BANZ-FS Dataset Collection

Collection, Cleaning and Labelling Procedure for Web Data

Collection. “ABC News with Auslan” and YouTube sources are open sources. Beginning in 2022, “ABC News with Auslan” has provided weekly broadcasts covering key domestic and international news events, as well as weather forecasts. It is an ongoing program, and previous work aligned 45 videos collected up to May 2023, along with a small number of fingerspelling annotations. In this work, we extend the collection by acquiring an additional 80 videos spanning from May 2023 to April 2025. These broadcasts feature live sign language translation (simultaneous interpretation) by Auslan experts, intended for deaf and hearing-impaired viewers. News content inherently includes a rich set of fingerspelling scenarios, such as personal names, place names, organization names, phone numbers, and other proper nouns, making it an ideal source for studying fingerspelling phenomena. To further diversify our dataset, we also include several high-quality publicly available documentaries and educational videos interpreted with BSL and NZSL, primarily sourced from YouTube. These videos typically feature daily conversations, learning activities, or introductions to specific topics.

Cleaning. All original videos are accompanied by standard English dubbing and subtitles. We retrieve subtitles for each complete video, formatted as “[Start Time] subtitle [End Time]”, with timing aligned to the spoken dubbing. Following the subtitle cleaning strategy proposed in Auslan-Daily, we perform simple cleaning operations: merge fragments ending in commas with their subsequent lines, split overlapping subtitles into separate sentences, and discard entries with only non-semantic fillers. As a result, we obtain approximately 30K complete and cleaned subtitles requiring further alignment with fingerspelling segments.

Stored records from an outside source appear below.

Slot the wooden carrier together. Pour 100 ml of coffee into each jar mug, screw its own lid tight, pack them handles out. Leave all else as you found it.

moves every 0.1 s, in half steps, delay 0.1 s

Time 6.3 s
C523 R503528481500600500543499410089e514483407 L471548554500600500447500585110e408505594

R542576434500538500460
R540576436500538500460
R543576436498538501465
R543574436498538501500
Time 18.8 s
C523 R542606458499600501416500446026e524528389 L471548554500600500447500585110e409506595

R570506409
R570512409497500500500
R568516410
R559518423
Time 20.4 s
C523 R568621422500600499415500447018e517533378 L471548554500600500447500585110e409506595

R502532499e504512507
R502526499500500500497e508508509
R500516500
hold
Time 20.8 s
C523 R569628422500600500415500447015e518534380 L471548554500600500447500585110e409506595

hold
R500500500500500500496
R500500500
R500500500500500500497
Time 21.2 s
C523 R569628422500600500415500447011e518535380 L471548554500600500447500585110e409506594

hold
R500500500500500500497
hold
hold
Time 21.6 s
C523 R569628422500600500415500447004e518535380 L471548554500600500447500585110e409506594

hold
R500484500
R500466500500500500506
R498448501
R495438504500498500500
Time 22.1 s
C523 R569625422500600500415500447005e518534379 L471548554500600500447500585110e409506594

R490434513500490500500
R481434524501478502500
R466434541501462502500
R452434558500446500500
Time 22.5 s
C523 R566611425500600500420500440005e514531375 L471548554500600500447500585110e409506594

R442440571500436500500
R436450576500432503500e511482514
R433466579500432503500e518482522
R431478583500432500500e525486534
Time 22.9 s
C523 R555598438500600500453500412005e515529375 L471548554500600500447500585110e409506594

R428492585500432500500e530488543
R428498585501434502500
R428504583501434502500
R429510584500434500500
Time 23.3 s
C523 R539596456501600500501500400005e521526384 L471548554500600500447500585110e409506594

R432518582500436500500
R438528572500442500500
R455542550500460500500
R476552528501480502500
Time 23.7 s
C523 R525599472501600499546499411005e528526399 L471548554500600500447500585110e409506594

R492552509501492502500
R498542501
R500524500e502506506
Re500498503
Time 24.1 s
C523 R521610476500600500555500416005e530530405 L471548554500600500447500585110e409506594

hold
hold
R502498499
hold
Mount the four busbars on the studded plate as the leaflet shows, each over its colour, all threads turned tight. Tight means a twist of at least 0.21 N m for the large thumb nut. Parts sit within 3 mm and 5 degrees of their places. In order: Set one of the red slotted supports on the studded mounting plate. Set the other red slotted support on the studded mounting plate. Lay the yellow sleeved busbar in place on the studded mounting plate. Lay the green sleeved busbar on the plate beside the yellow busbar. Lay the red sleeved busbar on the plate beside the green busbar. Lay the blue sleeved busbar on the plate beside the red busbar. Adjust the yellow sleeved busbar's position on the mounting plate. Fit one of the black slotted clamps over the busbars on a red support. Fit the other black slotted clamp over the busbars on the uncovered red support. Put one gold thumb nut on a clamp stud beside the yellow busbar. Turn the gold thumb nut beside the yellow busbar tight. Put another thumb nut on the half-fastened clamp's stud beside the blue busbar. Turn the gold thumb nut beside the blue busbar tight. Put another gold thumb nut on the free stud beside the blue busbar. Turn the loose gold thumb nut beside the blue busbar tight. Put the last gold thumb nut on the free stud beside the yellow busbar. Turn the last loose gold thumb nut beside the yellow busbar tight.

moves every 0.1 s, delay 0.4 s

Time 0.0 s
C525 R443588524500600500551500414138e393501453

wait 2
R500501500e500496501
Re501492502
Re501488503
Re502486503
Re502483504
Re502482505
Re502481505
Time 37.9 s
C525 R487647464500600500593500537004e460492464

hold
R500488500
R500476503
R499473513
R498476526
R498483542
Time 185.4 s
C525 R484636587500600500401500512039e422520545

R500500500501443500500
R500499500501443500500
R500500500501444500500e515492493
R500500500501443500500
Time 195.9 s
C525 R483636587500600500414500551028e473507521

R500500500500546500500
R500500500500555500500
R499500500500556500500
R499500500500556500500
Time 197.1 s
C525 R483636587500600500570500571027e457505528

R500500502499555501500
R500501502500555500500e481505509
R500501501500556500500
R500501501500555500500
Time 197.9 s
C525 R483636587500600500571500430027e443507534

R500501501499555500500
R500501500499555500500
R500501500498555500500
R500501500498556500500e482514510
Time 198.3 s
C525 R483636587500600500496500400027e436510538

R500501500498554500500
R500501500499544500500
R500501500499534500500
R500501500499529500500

Labelling. To annotate fingerspelling instances, we invited experienced Auslan experts to assist in the labelling process. In particular, for news videos, we additionally perform temporal alignment to ensure segment-level consistency. For each video, we first employ AlphaPose to track all individuals in the scene. The annotation process proceeds in several steps: (1) verify and refine video-subtitle alignment; (2) identify the signer ID based on pose trajectories; (3) if fingerspelling is present, annotate the corresponding temporal segment; and (4) retrieve the associated target lexicon from the subtitle, if it exists. To guarantee the annotation quality of our dataset, we conduct a cross-check verification process during each data labelling procedure stage. Specifically, we ask each Auslan annotator as an examiner to cross-check around 5% of annotated video clips provided by another annotator. The video clips are chosen randomly. If the examiner finds more than 10% of annotated videos have obvious errors, a third annotator is invited to review and correct the annotations. Through the collaborative efforts of five Auslan experts and five annotators, we complete all annotations with approximately 500 work hours. Overall, our dataset contains the following annotations: (1) temporal boundaries of sign video clips; (2) temporal boundaries of fingerspellings; (3) lexical forms of fingerspellings; and (4) English transcriptions. These annotations can be further investigated for fingerspelling-related tasks.

Collection for Lab Data

To complement our web data, followed by MM-WLAuslan, we record lab-controlled videos using a multi-camera RGB-D setup. The recording studio is equipped with a green screen and includes three Kinect-V2 cameras positioned at left-front, front, and right-front angles, along with a centrally placed RealSense camera. We invite participants with diverse Auslan experience, including deaf individuals, Auslan experts, and sign language learners. Participants are instructed to perform frequently used fingerspelling words and expressions commonly encountered in daily communication contexts. Each sign instance is verified by at least one expert to ensure expression accuracy, while the inclusion of volunteers enhances signer diversity and realism. This setup facilitates the study of cross-camera robustness and supports high-quality benchmarking under controlled conditions.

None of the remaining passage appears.